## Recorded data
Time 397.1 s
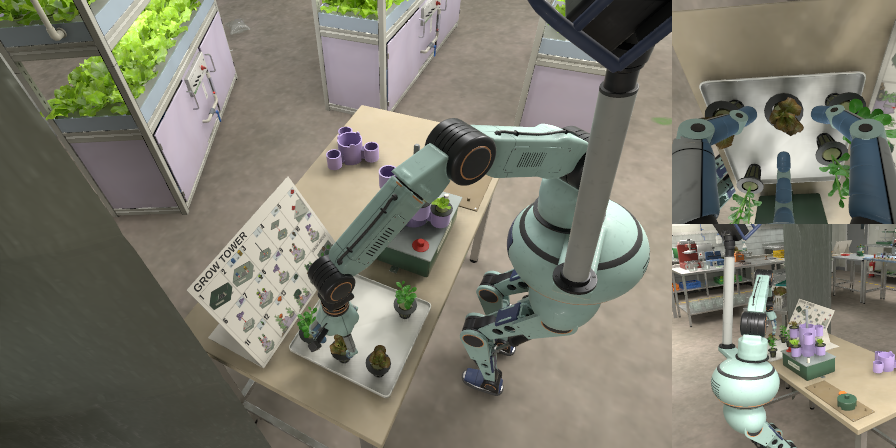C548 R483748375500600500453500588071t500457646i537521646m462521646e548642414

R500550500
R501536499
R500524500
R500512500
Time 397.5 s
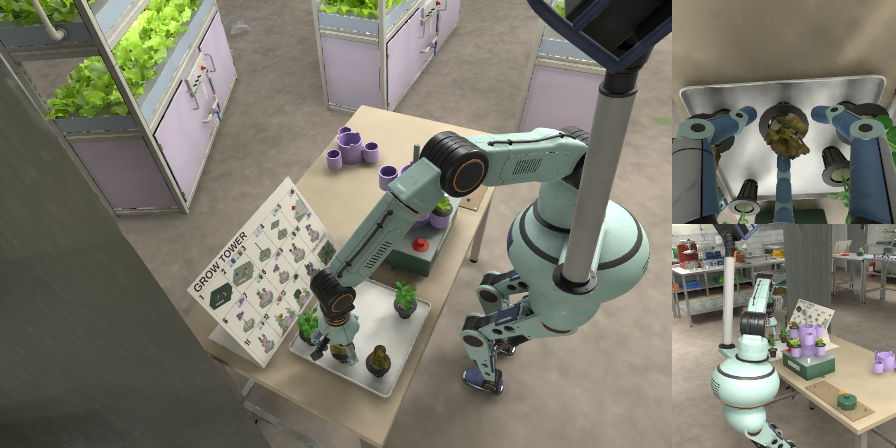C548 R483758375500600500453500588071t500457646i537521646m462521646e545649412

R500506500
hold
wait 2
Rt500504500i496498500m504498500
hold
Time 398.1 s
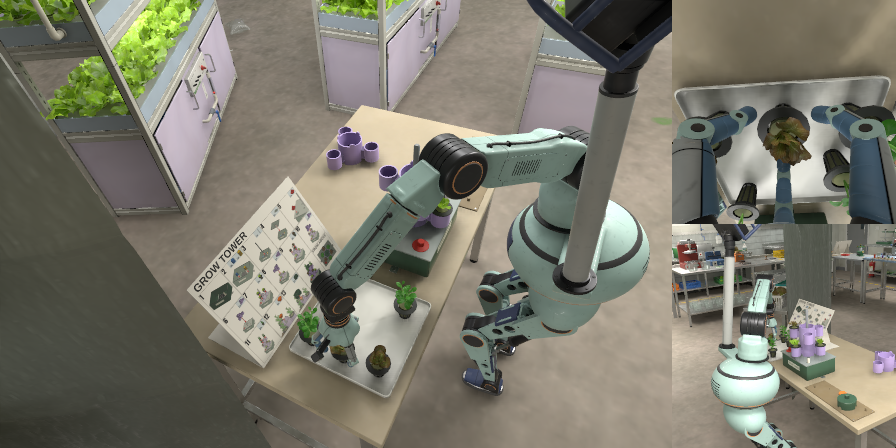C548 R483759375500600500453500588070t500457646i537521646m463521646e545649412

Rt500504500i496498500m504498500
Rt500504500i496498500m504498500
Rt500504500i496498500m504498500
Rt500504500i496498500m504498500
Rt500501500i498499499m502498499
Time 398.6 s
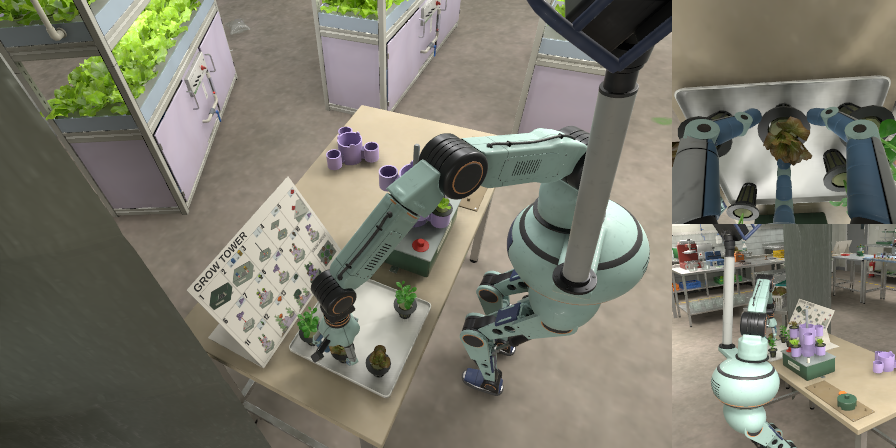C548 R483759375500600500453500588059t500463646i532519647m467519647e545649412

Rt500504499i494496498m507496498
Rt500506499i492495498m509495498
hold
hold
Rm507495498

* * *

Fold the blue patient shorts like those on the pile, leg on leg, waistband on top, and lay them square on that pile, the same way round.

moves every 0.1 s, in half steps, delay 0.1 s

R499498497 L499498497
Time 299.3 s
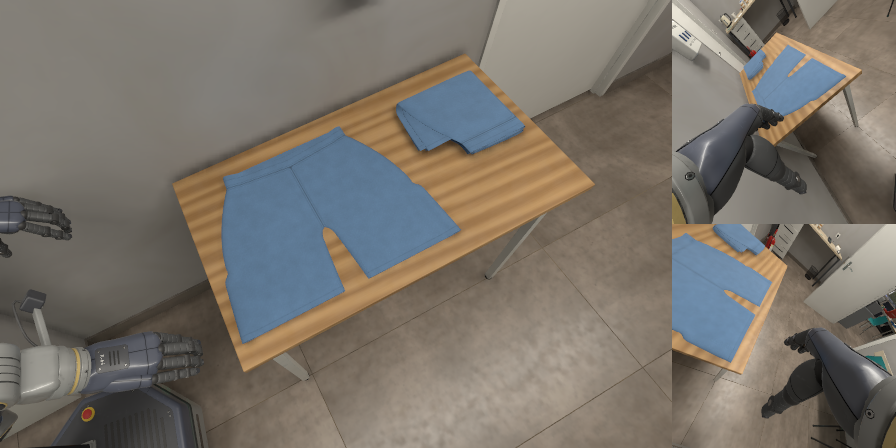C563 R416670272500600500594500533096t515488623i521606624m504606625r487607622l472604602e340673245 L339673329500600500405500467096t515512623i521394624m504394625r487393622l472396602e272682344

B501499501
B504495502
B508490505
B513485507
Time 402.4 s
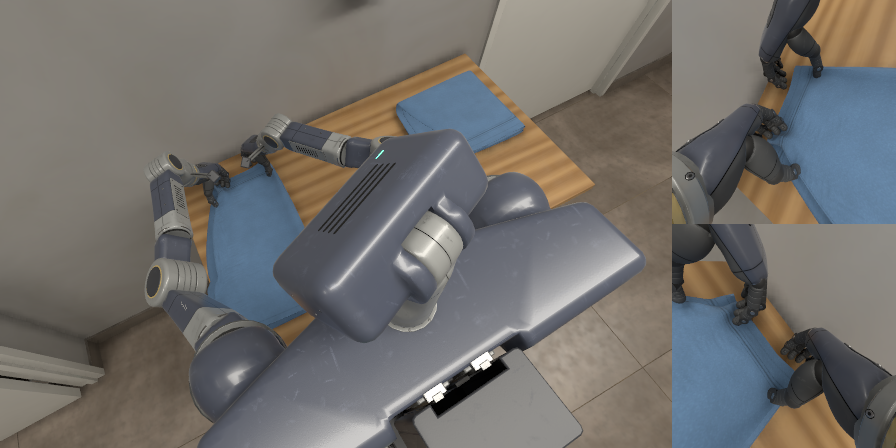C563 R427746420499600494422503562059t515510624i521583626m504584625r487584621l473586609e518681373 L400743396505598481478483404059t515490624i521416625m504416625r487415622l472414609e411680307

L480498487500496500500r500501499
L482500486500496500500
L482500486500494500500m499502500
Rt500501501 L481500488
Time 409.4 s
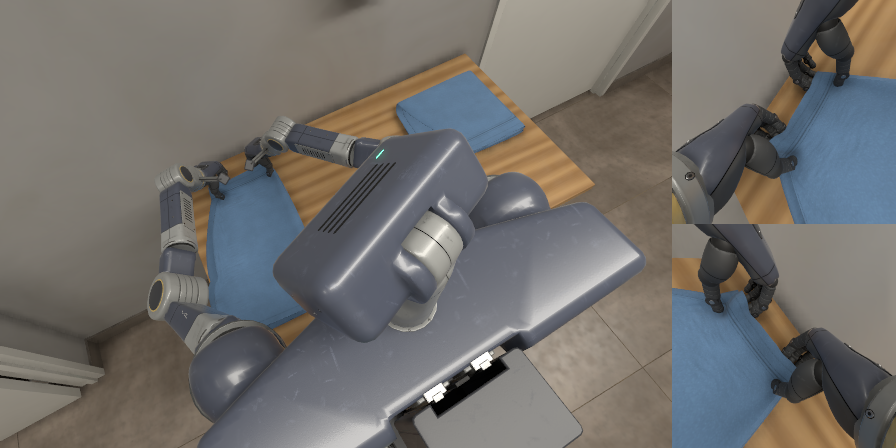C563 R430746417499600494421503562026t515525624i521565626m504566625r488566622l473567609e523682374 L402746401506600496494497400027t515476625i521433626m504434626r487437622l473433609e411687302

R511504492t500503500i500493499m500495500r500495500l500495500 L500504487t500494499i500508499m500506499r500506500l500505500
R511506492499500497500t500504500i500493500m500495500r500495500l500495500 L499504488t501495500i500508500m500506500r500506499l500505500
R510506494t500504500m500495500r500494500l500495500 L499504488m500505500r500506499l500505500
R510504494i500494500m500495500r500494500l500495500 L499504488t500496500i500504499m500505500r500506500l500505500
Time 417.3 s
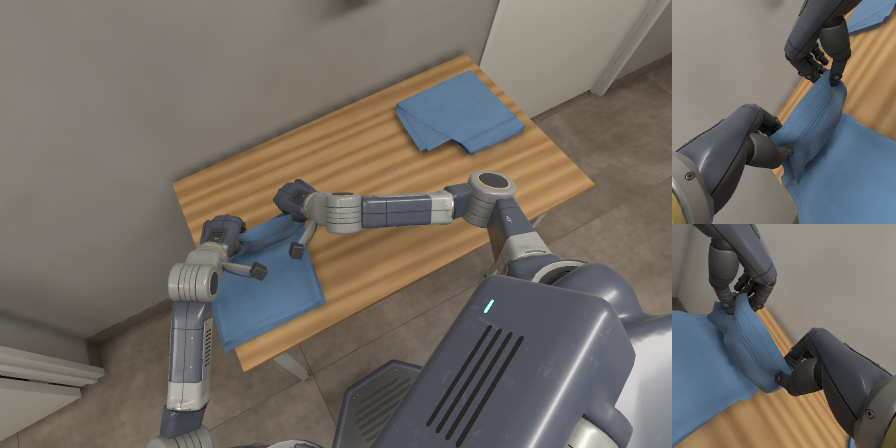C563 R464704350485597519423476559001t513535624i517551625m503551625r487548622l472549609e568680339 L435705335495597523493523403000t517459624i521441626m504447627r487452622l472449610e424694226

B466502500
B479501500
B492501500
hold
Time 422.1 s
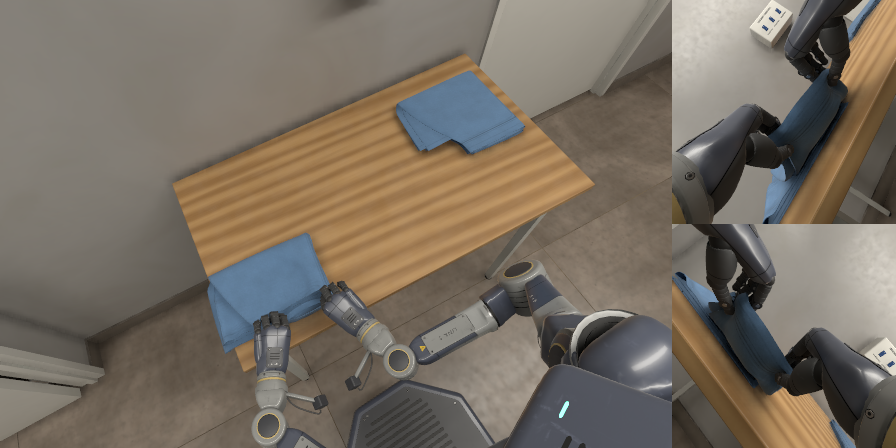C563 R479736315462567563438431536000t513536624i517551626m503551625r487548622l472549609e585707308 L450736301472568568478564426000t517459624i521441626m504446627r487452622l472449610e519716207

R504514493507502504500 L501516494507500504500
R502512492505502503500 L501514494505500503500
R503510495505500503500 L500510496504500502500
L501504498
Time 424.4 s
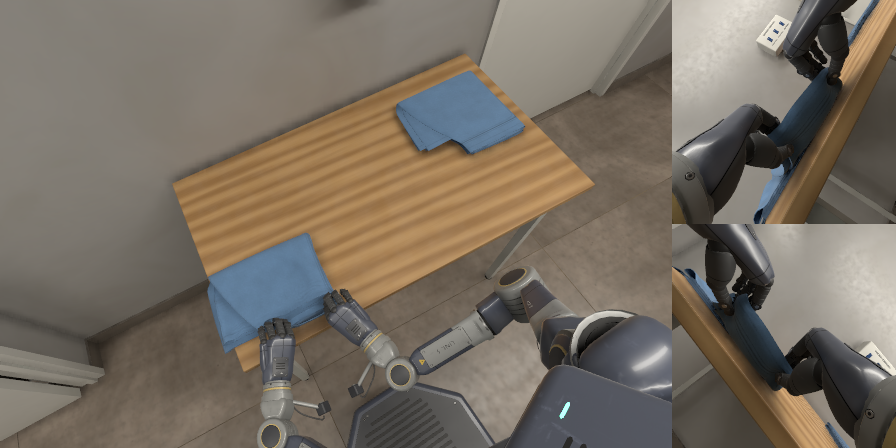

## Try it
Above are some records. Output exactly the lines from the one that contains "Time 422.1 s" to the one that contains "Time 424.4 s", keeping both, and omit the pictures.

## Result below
Time 422.1 s
C563 R479736315462567563438431536000t513536624i517551626m503551625r487548622l472549609e585707308 L450736301472568568478564426000t517459624i521441626m504446627r487452622l472449610e519716207

R504514493507502504500 L501516494507500504500
R502512492505502503500 L501514494505500503500
R503510495505500503500 L500510496504500502500
L501504498
Time 424.4 s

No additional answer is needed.